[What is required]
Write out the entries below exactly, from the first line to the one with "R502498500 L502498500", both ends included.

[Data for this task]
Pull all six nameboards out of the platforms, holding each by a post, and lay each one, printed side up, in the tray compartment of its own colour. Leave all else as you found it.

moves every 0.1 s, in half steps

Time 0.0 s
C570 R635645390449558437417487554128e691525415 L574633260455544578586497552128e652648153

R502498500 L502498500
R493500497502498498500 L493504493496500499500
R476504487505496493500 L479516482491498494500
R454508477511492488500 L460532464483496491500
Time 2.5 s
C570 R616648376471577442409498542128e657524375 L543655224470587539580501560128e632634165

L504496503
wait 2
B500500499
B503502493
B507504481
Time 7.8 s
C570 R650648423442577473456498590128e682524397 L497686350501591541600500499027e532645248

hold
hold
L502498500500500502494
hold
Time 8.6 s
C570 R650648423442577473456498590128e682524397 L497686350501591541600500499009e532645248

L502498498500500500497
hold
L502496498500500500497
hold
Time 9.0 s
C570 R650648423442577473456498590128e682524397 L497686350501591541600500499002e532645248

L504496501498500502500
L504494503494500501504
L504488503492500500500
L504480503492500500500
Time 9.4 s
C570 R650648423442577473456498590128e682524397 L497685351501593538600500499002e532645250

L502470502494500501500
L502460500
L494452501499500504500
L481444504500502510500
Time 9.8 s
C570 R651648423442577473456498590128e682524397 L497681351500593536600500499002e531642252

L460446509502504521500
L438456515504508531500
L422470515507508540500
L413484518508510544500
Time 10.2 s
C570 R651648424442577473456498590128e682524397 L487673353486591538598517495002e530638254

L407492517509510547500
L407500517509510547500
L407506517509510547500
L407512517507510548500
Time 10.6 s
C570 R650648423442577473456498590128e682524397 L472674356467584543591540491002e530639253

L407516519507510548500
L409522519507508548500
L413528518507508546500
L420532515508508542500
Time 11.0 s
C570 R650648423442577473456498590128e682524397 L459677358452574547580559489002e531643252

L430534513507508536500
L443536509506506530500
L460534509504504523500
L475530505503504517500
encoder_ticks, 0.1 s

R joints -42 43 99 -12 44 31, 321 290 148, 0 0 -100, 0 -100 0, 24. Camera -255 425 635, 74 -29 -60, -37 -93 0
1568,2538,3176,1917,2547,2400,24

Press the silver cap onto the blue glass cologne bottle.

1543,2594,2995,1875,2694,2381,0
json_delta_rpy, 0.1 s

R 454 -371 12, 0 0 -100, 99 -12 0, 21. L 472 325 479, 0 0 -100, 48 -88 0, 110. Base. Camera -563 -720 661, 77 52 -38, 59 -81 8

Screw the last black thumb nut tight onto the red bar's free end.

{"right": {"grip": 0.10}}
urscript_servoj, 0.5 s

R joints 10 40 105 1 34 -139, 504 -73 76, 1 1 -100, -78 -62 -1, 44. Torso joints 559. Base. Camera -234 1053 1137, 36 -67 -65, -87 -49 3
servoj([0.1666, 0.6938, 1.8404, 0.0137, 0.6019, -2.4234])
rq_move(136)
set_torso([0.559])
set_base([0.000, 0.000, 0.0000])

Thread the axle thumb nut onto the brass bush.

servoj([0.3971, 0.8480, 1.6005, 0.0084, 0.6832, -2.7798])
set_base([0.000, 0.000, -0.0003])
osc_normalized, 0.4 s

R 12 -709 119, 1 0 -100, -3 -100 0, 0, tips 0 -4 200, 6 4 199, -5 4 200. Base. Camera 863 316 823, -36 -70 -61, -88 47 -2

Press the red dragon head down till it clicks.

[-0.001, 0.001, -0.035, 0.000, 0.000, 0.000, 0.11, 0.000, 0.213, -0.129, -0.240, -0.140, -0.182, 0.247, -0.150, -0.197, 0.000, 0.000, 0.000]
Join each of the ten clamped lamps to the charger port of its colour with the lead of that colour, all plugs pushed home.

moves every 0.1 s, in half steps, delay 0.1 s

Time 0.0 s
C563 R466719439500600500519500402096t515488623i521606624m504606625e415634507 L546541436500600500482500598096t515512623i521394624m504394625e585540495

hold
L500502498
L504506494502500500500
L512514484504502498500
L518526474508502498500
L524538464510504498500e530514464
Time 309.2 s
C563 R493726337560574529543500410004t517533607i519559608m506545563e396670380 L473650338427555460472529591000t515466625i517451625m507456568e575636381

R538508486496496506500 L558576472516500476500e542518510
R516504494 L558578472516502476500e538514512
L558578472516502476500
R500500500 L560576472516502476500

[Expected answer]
Pull all six nameboards out of the platforms, holding each by a post, and lay each one, printed side up, in the tray compartment of its own colour. Leave all else as you found it.

moves every 0.1 s, in half steps

Time 0.0 s
C570 R635645390449558437417487554128e691525415 L574633260455544578586497552128e652648153

R502498500 L502498500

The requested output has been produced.